Her search had lasted ten years, since she had been part of the team that had helped revive the parabiosis technique in the early 2000s. As a postdoc, she had worked with Irving Weissman, the noted Stanford biologist who had first isolated human stem cells from blood; Weissman had collaborated with Tom Rando to see how aging blood affected muscle regeneration. In a groundbreaking 2005 paper published in Nature, they reported that young blood seemed to improve the ability of old mice to repair their injured muscles. Not only that, but their livers had also miraculously healed. Something in young blood was telling the old mice, on a cellular level, to act “young,” too, and to regenerate and heal as successfully as they once had.
This meant that older cells still had the potential to thrive and regenerate, but the oldness of their blood was preventing this from happening. The implications of this were huge: It meant that we might retain the ability to regenerate various body tissues well into later life. The trick would be figuring out how to unlock that potential—by finding the factor, or factors, that might be responsible. The search would take a decade, and it isn’t over.

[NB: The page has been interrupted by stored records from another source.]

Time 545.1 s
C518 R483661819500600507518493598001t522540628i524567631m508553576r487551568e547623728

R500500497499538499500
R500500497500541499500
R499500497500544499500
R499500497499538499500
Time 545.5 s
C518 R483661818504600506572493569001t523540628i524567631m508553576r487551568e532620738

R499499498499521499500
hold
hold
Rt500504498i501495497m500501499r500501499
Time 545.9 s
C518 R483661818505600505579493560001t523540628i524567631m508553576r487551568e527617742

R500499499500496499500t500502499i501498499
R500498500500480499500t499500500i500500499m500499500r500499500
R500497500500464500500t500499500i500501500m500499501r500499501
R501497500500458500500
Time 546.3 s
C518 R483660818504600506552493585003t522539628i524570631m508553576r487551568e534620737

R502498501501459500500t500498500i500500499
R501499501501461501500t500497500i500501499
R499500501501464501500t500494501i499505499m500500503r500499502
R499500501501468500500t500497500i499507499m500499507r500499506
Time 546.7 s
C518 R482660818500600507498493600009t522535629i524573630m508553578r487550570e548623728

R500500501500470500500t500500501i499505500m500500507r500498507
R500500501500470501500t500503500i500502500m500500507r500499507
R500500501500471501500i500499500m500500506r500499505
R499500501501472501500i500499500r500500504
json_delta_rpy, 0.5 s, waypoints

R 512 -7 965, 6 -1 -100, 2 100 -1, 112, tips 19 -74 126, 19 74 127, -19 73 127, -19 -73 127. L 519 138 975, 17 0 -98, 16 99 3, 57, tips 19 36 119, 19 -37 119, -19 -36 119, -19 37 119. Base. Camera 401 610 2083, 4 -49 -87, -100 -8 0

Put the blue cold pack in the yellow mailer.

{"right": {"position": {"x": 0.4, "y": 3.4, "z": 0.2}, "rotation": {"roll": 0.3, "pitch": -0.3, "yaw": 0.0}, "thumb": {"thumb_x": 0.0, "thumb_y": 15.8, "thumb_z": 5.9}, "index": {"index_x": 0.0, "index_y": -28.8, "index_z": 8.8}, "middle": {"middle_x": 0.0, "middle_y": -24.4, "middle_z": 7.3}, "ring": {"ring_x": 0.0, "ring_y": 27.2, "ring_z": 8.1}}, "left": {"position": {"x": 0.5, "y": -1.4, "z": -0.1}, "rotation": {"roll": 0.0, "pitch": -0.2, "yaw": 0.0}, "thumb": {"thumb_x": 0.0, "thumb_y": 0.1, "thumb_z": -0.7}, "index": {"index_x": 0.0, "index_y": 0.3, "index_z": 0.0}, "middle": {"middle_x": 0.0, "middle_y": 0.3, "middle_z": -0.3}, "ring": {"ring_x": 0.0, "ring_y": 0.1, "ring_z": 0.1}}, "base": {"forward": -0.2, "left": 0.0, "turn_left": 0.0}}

Wagers decided to look for a possible rejuvenating factor: whatever it was in young blood that seemed to turn back the clock on older cells. She was joined by a veteran cardiologist and stem-cell researcher named Richard T. Lee, who was also an old cycling friend of hers (and whom we met in chapter 6). Lee was getting tired of seeing his patients’ hearts basically wear out with age as they lived into their eighties and beyond. Younger patients he could treat with statins and blood-pressure medication, and procedures such as stents and valves. But there seemed to be nothing he could do to solve these very old patients’ problems. More and more of them suffered from something called diastolic heart failure, where the heart muscle has thickened so much that the chamber fails to fill properly; so far, there is no known treatment.